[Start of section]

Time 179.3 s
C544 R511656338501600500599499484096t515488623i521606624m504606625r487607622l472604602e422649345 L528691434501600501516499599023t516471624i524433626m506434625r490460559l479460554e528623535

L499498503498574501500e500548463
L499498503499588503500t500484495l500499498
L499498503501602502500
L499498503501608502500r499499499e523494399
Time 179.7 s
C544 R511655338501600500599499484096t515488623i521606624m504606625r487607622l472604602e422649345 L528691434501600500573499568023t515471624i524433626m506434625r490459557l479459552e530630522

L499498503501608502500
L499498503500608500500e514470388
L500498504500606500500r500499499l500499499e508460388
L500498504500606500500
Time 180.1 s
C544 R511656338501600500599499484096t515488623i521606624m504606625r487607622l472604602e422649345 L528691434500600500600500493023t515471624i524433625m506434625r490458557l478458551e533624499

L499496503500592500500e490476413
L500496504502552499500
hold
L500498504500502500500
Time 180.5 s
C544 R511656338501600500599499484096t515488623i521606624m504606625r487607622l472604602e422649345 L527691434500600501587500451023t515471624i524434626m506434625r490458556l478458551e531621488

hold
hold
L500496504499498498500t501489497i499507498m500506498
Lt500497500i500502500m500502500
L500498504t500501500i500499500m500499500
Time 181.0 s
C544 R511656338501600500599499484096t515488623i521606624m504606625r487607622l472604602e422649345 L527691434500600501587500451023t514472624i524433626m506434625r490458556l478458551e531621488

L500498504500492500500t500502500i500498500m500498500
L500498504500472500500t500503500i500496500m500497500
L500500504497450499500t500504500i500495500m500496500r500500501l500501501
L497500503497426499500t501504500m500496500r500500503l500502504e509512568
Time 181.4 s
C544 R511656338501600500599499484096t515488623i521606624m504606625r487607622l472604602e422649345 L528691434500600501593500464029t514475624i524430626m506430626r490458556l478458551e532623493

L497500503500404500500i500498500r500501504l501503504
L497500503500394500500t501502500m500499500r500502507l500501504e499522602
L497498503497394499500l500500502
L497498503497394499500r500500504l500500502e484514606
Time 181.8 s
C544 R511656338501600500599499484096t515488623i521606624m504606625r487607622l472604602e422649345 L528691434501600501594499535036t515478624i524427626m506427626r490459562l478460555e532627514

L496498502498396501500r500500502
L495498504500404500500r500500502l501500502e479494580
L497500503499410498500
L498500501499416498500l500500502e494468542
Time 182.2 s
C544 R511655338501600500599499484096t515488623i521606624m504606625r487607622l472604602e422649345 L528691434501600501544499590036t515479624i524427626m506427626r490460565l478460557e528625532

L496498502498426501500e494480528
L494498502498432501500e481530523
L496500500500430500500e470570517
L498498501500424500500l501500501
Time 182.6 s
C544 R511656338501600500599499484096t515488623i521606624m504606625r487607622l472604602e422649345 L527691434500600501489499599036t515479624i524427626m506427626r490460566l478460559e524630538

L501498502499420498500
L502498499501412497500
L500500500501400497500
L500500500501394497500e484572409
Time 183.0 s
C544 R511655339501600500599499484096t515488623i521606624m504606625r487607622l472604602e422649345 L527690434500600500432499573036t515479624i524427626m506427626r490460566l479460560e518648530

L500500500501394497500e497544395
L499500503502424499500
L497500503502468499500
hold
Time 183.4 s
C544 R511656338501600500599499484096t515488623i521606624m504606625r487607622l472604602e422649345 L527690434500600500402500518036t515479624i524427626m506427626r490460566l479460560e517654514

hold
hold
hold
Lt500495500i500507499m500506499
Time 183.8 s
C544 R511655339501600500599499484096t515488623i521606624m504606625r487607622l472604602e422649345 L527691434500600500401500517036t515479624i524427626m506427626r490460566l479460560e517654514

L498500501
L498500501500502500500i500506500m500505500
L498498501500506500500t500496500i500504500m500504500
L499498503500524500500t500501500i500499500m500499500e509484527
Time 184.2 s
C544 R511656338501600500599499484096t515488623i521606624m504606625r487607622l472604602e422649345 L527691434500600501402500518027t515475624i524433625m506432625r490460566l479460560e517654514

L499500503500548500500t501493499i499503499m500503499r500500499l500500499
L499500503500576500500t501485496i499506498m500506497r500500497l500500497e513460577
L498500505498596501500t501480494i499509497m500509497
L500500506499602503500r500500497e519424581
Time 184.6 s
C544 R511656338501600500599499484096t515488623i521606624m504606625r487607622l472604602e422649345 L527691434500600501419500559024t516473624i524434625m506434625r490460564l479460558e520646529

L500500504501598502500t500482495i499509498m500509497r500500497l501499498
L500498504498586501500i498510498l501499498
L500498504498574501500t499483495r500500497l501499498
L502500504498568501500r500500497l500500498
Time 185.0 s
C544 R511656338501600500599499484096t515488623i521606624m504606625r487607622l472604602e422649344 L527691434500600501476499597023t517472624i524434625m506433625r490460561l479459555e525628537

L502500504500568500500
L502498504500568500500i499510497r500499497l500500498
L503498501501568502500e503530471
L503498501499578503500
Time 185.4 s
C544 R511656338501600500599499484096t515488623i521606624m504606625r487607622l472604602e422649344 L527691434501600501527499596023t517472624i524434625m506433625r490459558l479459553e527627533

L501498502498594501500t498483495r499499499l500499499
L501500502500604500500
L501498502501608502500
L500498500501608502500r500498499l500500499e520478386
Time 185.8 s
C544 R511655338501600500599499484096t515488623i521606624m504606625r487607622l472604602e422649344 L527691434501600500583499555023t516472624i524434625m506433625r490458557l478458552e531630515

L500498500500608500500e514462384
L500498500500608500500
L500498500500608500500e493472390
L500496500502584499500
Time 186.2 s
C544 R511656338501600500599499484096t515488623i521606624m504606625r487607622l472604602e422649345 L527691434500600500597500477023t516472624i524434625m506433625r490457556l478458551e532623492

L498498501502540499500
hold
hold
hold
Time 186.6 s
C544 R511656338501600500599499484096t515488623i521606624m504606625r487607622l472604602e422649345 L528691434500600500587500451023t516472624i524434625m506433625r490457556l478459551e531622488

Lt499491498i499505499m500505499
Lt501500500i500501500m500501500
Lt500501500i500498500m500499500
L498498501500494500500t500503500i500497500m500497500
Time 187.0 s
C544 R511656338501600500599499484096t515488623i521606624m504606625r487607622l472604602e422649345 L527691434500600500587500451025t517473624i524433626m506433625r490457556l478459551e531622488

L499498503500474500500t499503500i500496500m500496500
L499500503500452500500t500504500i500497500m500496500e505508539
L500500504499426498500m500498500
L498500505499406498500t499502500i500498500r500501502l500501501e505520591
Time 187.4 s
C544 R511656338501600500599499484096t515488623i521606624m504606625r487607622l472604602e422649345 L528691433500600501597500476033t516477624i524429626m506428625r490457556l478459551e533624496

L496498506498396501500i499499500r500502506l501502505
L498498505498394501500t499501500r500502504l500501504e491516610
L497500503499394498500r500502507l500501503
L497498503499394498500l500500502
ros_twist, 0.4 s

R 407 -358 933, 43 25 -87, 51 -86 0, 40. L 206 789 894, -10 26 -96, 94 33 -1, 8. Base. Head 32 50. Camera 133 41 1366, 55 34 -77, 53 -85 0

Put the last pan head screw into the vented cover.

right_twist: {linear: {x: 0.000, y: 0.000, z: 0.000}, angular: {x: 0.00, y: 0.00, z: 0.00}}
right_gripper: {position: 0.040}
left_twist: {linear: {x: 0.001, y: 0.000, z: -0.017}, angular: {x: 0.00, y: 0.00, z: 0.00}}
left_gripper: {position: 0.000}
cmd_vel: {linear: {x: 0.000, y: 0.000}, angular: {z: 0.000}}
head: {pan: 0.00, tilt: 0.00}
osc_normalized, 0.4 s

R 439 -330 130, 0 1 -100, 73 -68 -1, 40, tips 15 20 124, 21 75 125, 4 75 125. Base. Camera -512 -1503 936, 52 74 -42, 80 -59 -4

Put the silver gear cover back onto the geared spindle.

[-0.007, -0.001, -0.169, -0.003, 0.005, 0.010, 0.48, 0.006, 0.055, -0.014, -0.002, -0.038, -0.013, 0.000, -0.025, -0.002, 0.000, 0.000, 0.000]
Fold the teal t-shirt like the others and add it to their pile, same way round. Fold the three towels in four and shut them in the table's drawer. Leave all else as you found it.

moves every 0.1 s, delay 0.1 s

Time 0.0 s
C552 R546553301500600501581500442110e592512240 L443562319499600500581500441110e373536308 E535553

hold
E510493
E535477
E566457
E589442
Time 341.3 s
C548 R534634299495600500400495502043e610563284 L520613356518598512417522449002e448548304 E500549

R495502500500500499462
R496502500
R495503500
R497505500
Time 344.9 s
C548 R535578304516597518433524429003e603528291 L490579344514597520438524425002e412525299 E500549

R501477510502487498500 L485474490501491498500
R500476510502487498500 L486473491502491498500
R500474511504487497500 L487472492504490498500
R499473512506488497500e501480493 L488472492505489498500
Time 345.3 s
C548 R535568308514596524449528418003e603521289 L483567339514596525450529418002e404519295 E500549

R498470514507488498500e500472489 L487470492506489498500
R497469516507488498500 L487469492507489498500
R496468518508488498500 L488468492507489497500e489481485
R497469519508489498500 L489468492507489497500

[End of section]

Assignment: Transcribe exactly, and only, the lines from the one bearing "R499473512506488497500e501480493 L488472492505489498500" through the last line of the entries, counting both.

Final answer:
R499473512506488497500e501480493 L488472492505489498500
Time 345.3 s
C548 R535568308514596524449528418003e603521289 L483567339514596525450529418002e404519295 E500549

R498470514507488498500e500472489 L487470492506489498500
R497469516507488498500 L487469492507489498500
R496468518508488498500 L488468492507489497500e489481485
R497469519508489498500 L489468492507489497500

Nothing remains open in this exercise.